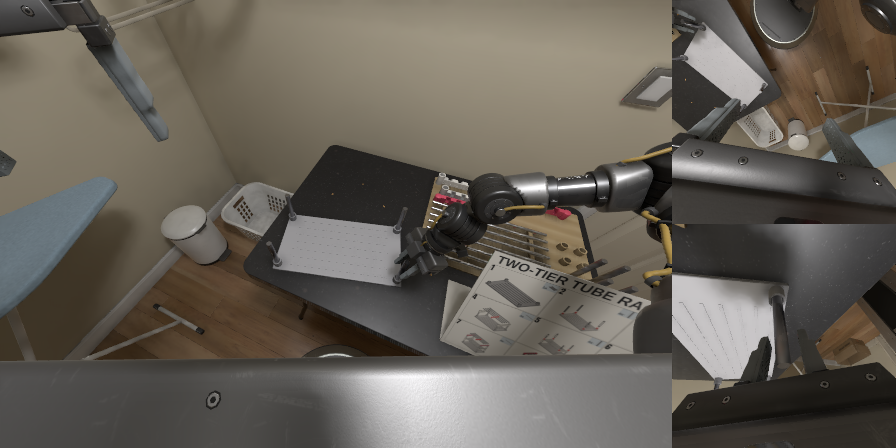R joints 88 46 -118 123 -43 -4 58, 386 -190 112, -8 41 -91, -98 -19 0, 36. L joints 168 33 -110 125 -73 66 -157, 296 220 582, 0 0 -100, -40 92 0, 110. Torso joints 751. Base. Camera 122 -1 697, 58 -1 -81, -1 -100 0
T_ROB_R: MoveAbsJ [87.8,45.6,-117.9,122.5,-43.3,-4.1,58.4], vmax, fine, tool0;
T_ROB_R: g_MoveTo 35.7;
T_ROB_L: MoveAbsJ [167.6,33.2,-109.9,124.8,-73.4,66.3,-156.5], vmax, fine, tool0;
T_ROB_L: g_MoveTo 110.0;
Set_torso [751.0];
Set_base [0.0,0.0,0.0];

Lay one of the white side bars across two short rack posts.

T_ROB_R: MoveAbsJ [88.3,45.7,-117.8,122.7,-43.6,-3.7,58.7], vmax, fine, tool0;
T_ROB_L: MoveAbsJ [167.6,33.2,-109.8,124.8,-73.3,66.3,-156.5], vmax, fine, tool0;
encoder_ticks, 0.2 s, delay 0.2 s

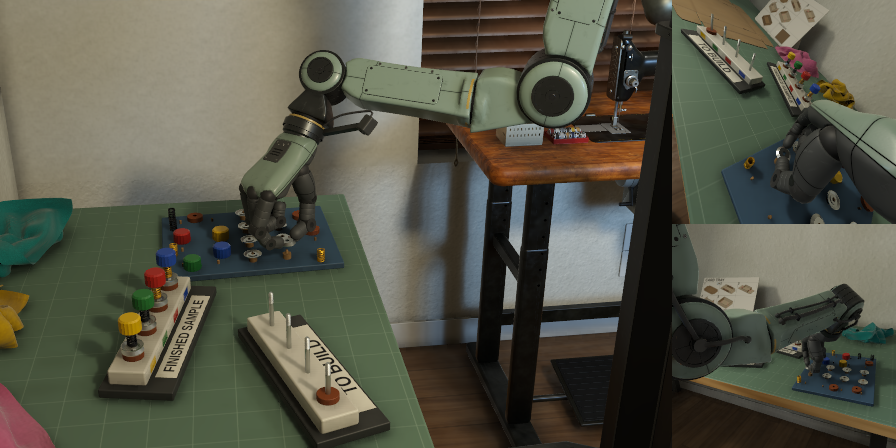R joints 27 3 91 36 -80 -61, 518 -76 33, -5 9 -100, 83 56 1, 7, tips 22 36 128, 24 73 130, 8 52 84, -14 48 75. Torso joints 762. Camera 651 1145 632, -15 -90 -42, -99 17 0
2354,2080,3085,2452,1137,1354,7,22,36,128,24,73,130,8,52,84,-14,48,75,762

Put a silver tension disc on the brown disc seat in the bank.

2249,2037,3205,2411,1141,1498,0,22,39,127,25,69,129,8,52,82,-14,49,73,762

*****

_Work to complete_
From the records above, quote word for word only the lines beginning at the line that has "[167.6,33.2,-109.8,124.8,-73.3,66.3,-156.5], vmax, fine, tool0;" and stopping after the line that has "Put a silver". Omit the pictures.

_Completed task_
T_ROB_L: MoveAbsJ [167.6,33.2,-109.8,124.8,-73.3,66.3,-156.5], vmax, fine, tool0;
encoder_ticks, 0.2 s, delay 0.2 s

R joints 27 3 91 36 -80 -61, 518 -76 33, -5 9 -100, 83 56 1, 7, tips 22 36 128, 24 73 130, 8 52 84, -14 48 75. Torso joints 762. Camera 651 1145 632, -15 -90 -42, -99 17 0
2354,2080,3085,2452,1137,1354,7,22,36,128,24,73,130,8,52,84,-14,48,75,762

Put a silver tension disc on the brown disc seat in the bank.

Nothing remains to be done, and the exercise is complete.